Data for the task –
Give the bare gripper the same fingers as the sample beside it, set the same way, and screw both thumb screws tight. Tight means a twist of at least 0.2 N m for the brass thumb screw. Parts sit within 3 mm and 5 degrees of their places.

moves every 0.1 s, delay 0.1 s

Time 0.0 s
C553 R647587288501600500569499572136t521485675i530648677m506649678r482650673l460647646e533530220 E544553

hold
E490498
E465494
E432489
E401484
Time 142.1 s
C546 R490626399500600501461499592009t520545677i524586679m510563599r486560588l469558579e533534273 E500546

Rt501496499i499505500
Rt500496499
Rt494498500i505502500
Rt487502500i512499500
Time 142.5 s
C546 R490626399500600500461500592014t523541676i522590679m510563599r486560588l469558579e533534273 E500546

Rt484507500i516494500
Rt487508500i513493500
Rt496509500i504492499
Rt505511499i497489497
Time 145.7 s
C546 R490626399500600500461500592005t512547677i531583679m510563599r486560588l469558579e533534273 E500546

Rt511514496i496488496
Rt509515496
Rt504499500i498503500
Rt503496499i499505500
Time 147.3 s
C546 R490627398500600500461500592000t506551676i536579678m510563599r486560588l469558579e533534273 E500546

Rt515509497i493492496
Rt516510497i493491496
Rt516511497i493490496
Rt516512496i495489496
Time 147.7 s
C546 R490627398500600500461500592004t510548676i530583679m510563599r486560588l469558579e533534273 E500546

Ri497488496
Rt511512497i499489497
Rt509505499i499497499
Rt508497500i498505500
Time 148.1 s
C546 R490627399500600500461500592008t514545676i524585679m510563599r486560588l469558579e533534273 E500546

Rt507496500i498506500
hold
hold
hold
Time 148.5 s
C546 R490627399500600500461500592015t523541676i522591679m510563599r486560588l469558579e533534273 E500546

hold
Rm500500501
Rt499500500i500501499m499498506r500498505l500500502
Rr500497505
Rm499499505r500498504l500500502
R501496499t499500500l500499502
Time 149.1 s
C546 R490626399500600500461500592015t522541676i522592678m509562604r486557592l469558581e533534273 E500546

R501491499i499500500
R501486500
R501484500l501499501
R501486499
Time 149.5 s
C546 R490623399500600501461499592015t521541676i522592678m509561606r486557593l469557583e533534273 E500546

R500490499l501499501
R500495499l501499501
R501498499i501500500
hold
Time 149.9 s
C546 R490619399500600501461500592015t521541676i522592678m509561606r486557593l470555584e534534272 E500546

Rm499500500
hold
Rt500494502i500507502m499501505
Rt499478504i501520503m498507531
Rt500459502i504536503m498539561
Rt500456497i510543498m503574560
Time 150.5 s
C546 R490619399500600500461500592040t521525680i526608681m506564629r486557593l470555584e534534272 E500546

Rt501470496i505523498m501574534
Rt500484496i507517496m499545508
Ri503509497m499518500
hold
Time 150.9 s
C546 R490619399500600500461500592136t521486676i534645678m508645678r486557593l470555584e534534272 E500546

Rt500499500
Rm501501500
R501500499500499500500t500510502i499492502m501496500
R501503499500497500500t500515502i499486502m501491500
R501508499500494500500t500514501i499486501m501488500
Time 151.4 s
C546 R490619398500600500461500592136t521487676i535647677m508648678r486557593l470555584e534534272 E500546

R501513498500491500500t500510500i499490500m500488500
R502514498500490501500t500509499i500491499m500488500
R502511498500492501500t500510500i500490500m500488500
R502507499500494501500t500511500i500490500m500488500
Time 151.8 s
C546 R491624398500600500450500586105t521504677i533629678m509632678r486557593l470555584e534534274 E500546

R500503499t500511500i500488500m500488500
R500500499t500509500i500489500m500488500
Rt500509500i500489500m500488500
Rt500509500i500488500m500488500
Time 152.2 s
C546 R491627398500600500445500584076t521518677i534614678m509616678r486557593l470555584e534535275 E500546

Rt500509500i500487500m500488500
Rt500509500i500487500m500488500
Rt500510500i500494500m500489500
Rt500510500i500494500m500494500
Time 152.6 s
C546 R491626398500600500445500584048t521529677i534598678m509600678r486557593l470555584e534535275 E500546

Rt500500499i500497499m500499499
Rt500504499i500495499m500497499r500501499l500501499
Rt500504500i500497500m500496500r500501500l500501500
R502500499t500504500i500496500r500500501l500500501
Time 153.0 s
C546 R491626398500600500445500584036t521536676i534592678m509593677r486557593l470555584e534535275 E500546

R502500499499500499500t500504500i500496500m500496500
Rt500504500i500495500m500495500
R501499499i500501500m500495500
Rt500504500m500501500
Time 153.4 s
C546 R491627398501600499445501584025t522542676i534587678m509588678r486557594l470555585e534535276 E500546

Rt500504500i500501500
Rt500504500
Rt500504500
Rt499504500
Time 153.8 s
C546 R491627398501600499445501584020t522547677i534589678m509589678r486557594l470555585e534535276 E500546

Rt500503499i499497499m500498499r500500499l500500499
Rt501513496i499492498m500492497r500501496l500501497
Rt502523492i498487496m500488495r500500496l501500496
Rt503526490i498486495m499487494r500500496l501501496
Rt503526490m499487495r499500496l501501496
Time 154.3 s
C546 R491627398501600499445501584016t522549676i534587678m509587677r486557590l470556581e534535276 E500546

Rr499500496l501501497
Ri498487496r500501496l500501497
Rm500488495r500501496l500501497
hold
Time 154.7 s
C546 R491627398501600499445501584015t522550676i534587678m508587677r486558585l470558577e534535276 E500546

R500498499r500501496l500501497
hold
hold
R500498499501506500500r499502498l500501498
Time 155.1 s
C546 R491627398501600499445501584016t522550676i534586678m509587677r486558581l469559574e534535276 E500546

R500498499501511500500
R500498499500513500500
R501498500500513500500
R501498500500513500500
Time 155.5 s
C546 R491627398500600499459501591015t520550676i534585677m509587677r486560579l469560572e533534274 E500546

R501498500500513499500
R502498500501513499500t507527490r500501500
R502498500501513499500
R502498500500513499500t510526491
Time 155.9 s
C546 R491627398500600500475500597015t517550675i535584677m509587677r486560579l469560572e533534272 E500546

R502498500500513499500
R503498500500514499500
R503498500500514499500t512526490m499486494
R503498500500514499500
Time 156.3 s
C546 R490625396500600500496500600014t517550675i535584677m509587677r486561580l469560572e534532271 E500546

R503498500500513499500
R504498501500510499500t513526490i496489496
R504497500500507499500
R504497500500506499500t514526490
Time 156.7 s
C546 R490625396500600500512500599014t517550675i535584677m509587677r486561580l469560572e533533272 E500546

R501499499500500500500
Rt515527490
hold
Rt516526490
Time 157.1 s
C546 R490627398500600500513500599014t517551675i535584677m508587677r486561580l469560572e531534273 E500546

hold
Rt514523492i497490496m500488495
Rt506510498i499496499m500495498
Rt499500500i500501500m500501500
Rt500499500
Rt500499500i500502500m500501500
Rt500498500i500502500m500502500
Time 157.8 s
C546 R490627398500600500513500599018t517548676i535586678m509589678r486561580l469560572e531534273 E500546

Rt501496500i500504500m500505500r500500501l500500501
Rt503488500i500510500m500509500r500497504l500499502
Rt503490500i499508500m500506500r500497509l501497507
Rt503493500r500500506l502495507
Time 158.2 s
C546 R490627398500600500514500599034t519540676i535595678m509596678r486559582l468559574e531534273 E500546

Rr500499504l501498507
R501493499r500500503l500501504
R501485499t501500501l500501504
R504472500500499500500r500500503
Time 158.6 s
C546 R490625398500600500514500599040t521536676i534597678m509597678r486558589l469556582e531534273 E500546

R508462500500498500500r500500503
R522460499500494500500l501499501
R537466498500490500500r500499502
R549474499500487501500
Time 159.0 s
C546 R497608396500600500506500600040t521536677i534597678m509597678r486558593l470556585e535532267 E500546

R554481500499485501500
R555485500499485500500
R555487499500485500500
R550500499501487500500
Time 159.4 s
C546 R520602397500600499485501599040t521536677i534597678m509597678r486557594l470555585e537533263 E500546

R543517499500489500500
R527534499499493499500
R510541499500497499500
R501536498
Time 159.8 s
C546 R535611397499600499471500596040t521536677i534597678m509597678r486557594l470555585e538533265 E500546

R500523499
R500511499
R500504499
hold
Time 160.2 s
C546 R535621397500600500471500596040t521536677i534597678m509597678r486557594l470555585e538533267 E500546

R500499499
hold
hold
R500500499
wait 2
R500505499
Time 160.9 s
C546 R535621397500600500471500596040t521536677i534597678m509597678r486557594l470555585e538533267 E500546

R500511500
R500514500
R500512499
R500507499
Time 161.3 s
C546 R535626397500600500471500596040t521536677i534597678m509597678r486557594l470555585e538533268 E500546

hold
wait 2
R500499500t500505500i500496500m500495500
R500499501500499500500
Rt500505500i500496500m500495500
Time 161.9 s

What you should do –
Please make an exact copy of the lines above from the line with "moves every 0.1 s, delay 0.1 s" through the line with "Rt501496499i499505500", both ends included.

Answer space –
moves every 0.1 s, delay 0.1 s

Time 0.0 s
C553 R647587288501600500569499572136t521485675i530648677m506649678r482650673l460647646e533530220 E544553

hold
E490498
E465494
E432489
E401484
Time 142.1 s
C546 R490626399500600501461499592009t520545677i524586679m510563599r486560588l469558579e533534273 E500546

Rt501496499i499505500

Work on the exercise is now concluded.